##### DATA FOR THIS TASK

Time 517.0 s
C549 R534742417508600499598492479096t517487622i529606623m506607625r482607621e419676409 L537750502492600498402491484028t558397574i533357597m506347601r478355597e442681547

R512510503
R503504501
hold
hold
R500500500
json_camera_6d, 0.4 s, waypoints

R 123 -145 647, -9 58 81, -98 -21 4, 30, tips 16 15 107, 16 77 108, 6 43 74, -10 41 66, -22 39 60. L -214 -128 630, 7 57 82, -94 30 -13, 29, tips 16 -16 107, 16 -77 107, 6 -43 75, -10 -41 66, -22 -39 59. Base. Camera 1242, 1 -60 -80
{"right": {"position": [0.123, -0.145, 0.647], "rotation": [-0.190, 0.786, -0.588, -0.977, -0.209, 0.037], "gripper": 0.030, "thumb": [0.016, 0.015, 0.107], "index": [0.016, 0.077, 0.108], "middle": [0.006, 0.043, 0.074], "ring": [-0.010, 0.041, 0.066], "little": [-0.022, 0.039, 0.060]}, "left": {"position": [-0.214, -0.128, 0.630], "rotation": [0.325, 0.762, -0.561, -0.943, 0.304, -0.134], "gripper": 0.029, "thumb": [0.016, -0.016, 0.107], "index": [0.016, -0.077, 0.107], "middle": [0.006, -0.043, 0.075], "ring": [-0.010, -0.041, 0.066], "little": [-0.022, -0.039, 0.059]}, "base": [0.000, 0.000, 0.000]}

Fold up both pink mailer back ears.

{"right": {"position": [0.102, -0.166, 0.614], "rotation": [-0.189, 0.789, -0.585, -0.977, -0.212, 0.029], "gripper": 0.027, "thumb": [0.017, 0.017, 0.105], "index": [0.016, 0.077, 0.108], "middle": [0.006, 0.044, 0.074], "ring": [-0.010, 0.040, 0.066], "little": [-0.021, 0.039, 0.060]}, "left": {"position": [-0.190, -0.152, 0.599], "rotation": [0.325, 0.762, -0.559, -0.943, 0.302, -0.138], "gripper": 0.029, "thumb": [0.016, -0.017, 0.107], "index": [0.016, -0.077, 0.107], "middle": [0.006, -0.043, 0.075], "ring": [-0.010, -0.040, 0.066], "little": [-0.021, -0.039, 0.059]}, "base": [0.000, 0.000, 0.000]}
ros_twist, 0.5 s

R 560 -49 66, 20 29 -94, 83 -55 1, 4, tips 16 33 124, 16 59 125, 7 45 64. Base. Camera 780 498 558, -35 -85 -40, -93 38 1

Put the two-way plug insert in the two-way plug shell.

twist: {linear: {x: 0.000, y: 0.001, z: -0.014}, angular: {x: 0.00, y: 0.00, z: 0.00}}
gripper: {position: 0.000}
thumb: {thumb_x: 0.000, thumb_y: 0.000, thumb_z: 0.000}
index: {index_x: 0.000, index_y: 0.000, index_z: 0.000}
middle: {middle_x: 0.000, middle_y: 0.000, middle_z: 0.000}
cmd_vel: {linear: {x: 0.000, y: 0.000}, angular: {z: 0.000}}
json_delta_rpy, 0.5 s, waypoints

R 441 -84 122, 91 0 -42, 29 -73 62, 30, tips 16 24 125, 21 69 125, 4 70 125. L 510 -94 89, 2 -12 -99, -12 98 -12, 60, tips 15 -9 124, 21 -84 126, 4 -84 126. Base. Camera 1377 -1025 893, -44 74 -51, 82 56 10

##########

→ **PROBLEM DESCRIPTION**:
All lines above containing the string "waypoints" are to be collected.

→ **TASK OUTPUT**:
json_camera_6d, 0.4 s, waypoints
json_delta_rpy, 0.5 s, waypoints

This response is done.